Gelet op de ernst van het feit, de opvoedingssituatie waarin verdachte het bewezenverklaarde feit heeft begaan, de jeugdige leeftijd die verdachte toen had en de huidige persoonlijke omstandigheden van verdachte is de rechtbank van oordeel dat een taakstraf de enige passende afdoening is. De door de raadsvrouw bepleite afdoening met een schuldigverklaring zonder oplegging van straf of maatregel doet naar het oordeel van de rechtbank onvoldoende recht aan de ernst en de gevolgen van het feit.
Alles afwegende is de rechtbank van oordeel dat een werkstraf voor de duur van 30 uren subsidiair 15 dagen jeugddetentie passend en geboden is. Bij de bepaling van de straf heeft de rechtbank rekening gehouden met de omstandigheid dat het feit in verminderde mate aan verdachte kan worden toegerekend.

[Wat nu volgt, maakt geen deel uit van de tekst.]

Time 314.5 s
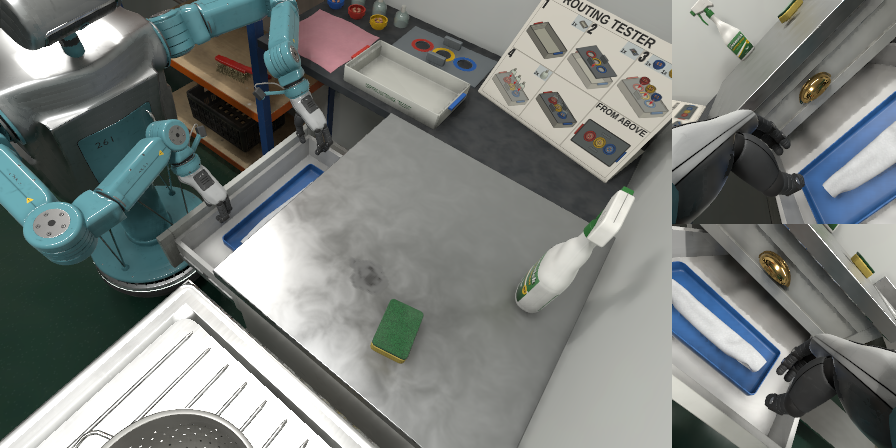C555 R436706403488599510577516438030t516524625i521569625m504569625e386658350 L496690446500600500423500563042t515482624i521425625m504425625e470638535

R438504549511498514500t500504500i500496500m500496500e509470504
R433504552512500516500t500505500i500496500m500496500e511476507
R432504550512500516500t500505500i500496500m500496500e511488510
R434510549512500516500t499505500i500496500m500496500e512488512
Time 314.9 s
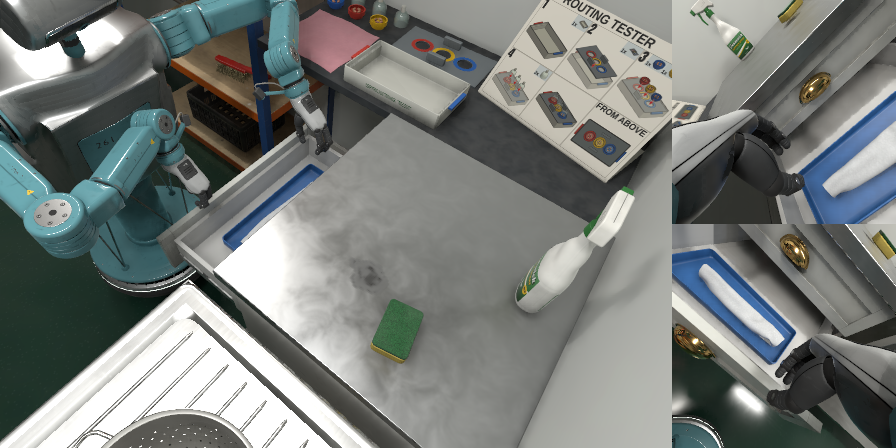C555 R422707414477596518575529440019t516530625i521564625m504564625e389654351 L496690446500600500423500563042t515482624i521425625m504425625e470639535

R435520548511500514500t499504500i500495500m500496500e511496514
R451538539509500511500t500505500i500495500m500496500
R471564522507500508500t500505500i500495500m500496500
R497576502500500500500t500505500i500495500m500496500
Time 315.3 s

Toepassing van wetsartikelen

De rechtbank heeft gelet op de artikelen 63, 77a, 77g, 77m, 77n, 77gg en 247
(oud)van het Wetboek van Strafrecht.
Deze voorschriften zijn toegepast, zoals zij ten tijde van het bewezen verklaarde rechtens golden dan wel ten tijde van deze uitspraak gelden.

Uitspraak

De rechtbank

Verklaart niet bewezen hetgeen verdachte onder 1 en 2 ten laste is gelegd en spreekt verdachte daarvan vrij.
Verklaart het onder 3 ten laste gelegde bewezen, te kwalificeren en strafbaar zoals voormeld en verdachte daarvoor strafbaar.
Verklaart niet bewezen hetgeen aan verdachte meer of anders is ten laste gelegd dan het bewezen verklaarde en spreekt verdachte daarvan vrij.
Veroordeelt verdachte tot:

een taakstraf, bestaande uit een werkstraf, voor de duur van 30 (dertig) uren.

Beveelt dat voor het geval de veroordeelde de taakstraf niet naar behoren verricht, vervangende jeugddetentie voor de duur van 15 (vijftien) dagen zal worden toegepast.
Dit vonnis is gewezen door mr. M.J. Dijkstra, voorzitter, mr. H.C.L. Vreugdenhil en mr. M. van der Veen, rechters, bijgestaan door mr. R.D. Ensel, griffier, en uitgesproken ter openbare terechtzitting van deze rechtbank op 24 december 2024.
Mr. M. van der Veen is buiten staat dit vonnis mede te ondertekenen.